As I mentioned, the use of ctDNA guided treatment is most advanced in colon cancer. In the recently reported DYNAMIC trial, the use of adjuvant therapy in stage II colon cancer was reduced without compromising survival outcomes, based on ctDNA-guided management. I’m not a colon cancer expert, but from what I understand, the liver and peritoneum are common sites of recurrence and multiple lesions may be present. These may be sites from which shedding of ctDNA is common making it a bit easier to detect recurrence.

In melanoma, recurrences can occur in the liver, as well as skin, lymph nodes, lungs, and brain, which are sites from which less DNA is less frequently detected. Som we need to conduct studies such as DYNAMIC in both stage II and III melanoma where adjuvant therapy is given to see if we observe similar results. Such study designs could also test whether watching and waiting for a positive ctDNA test or a positive CT scan to begin treatment results in better or worse overall survival compared to adjuvant therapy. Such a study could help resolve the debate regarding the overall survival benefits of adjuvant therapy, which have not been definitively demonstrated yet in melanoma.

What were the limitations of this study that should be considered when interpreting the results?

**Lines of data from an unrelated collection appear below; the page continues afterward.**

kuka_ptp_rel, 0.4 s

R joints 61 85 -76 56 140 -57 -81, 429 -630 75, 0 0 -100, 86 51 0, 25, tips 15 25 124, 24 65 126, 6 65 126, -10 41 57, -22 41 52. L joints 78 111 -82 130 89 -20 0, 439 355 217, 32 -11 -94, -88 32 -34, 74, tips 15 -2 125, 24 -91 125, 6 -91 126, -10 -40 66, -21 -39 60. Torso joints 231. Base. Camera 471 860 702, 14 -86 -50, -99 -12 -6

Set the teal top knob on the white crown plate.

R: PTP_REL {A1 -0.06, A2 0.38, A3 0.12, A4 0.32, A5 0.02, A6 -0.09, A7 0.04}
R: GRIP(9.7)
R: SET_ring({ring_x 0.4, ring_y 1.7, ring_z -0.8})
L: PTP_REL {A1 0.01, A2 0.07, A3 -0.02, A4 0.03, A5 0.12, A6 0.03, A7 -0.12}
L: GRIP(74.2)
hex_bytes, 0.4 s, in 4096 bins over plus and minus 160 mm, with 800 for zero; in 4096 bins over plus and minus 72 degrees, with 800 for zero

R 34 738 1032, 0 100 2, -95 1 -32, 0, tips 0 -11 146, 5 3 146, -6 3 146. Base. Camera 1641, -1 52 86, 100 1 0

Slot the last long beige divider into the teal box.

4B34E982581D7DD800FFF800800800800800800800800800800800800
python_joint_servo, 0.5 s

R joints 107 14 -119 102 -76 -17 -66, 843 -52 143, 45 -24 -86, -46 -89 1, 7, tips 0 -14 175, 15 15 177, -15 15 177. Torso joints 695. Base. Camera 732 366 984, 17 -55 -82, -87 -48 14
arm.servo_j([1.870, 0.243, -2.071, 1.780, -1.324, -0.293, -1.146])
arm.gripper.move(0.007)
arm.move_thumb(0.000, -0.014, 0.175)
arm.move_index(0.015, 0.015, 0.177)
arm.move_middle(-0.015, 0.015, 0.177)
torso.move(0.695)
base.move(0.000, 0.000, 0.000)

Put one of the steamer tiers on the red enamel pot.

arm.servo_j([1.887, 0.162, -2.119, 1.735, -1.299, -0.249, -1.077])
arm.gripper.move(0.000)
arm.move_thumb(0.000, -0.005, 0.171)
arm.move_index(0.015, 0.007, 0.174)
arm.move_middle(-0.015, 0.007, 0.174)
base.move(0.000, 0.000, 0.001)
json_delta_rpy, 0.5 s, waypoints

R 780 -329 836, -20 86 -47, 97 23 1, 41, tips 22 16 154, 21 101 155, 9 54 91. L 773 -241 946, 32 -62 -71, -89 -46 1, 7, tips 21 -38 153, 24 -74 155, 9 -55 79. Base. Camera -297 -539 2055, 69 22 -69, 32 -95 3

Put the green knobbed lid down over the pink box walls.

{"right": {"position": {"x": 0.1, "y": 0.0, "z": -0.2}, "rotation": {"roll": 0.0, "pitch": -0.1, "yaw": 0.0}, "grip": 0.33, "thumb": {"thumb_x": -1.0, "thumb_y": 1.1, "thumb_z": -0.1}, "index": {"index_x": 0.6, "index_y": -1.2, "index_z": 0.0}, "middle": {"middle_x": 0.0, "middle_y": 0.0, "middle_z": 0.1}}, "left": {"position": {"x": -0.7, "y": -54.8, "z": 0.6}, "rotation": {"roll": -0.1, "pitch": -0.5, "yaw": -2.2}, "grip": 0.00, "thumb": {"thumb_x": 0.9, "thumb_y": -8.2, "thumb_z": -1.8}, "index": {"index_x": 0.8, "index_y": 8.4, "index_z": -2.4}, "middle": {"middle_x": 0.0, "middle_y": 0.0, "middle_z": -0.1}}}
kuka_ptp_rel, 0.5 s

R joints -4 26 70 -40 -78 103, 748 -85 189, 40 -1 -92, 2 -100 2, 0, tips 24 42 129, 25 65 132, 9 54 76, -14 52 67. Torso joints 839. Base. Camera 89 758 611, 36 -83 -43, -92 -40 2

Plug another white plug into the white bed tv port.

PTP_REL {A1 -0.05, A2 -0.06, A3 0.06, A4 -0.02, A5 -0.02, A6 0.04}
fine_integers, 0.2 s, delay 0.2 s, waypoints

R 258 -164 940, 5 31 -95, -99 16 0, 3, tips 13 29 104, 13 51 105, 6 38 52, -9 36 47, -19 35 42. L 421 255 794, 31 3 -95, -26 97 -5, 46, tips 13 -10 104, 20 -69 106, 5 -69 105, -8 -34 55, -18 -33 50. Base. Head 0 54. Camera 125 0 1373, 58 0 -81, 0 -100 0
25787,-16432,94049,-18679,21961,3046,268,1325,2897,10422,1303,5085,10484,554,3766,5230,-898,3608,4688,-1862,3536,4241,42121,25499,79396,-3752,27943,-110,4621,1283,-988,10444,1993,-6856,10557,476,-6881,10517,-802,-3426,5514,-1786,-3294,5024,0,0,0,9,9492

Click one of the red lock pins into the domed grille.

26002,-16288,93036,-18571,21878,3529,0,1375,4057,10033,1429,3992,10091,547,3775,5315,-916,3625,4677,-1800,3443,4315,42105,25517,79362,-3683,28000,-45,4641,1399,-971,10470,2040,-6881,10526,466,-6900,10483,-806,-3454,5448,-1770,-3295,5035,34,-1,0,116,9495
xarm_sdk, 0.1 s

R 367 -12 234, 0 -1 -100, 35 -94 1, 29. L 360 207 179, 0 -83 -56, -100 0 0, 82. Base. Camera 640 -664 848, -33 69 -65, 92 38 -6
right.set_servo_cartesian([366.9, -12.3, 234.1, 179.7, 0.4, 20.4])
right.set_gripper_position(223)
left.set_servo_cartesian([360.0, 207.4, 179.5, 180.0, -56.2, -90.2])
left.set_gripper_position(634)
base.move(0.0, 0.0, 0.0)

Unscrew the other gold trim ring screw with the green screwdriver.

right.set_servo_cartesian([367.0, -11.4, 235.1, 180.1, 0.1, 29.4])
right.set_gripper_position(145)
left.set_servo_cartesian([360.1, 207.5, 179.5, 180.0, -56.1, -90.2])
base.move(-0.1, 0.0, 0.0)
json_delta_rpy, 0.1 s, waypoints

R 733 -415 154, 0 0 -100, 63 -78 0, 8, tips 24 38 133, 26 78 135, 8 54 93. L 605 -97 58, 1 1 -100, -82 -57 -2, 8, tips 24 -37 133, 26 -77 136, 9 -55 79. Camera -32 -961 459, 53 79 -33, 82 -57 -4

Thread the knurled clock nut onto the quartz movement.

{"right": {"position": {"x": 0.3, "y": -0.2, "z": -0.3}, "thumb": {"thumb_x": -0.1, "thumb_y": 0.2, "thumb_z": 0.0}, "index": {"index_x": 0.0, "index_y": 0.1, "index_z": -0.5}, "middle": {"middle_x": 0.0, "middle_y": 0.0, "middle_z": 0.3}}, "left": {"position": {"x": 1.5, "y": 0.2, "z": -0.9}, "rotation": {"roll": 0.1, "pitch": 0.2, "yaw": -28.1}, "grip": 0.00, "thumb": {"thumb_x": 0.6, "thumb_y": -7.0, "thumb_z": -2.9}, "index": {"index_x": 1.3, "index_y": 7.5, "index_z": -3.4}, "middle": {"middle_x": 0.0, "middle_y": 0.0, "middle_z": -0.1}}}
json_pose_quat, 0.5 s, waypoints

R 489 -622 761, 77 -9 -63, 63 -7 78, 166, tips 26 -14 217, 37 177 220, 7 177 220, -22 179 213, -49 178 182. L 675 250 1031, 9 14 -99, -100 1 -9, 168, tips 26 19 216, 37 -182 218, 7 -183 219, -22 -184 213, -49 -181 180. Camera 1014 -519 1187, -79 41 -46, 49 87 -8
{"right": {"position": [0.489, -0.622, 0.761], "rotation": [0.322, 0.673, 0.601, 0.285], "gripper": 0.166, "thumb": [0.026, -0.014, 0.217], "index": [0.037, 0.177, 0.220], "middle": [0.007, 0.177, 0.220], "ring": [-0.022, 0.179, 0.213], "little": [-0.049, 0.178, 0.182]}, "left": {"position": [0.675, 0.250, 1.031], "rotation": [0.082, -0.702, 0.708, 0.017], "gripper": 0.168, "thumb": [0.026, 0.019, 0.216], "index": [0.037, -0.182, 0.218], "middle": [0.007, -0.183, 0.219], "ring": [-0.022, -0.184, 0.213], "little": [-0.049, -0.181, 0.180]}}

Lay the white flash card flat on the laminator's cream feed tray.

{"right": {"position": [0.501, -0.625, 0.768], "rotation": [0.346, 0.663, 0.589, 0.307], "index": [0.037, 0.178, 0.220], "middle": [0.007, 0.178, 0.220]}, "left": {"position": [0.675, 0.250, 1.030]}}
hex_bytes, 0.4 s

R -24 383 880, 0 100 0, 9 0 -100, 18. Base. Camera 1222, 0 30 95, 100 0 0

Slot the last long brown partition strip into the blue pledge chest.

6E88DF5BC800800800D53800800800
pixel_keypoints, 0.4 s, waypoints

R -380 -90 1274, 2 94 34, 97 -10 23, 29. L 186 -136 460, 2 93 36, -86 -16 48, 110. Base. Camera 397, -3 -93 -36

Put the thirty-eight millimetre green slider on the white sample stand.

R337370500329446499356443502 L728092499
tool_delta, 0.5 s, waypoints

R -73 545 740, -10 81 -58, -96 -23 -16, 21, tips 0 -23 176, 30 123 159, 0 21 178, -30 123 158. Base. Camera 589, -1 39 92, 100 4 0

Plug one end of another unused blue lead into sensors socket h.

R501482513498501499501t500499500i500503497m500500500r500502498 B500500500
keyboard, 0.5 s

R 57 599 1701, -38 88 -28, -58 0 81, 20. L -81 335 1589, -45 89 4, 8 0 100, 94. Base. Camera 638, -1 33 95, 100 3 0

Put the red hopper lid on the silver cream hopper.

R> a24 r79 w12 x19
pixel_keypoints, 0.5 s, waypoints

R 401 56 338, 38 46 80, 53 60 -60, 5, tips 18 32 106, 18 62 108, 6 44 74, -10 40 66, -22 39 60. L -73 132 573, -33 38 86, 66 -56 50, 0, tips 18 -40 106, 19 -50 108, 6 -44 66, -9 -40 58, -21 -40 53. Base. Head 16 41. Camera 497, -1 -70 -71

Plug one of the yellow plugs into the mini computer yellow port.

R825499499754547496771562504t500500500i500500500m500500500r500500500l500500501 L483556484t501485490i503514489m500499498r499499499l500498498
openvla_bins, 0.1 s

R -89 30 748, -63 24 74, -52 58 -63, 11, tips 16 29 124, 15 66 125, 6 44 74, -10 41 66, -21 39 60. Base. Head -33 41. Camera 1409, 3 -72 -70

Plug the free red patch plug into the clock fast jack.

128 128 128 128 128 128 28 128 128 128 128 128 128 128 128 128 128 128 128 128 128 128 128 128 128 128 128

Among the limitations, we had fewer samples available for the longitudinal analysis compared with the baseline analysis so our results regarding the ability of the ctDNA test to identify recurrence during the follow-up period would have been more precise if we had more samples. Also, the longitudinal collections were not planned beyond 12 months. This restricted our ability to detect the increasing amounts of microscopic melanoma before clinical recurrence after 12 months. Analysis after 12 months would have been particularly valuable for patients in the active treatment group (compared with the placebo group) because they mostly had recurrence after the planned treatment cessation. A limitation of our assay was that it was not able to detect recurrence in all patients.

What are the next critical research questions that need to be addressed based on these findings? Are there plans for prospective studies using ctDNA to guide treatment decisions?

We are in discussions to conduct prospective studies using ctDNA to guide treatment decisions. An important next step is to make the test available in a clinical molecular pathology laboratory where it can be used in those clinical trials to determine whether using the test results to change patient management (e.g. delay treatment until the test or a CT scan is positive) actually improves patient outcomes compared to not using the test results (i.e. treating all patients). Another trial design could be to measure ctDNA in patients on adjuvant therapy using one drug and then randomize patients with a positive ctDNA result to another drug vs continuing the current treatment; or adding a second drug compared to continuing monotherapy.

REFERENCE:
Syed M, Long G, Garrett J, et al. Clinical validation of droplet digital PCR assays in detecting BRAFV600-mutant circulating tumour DNA as a prognostic biomarker in patients with resected stage III melanoma receiving adjuvant therapy (COMBI-AD): a biomarker analysis from a double-blind, randomised phase 3 trial. Lancet Oncol. Volume 26, Issue 5, 641 - 653.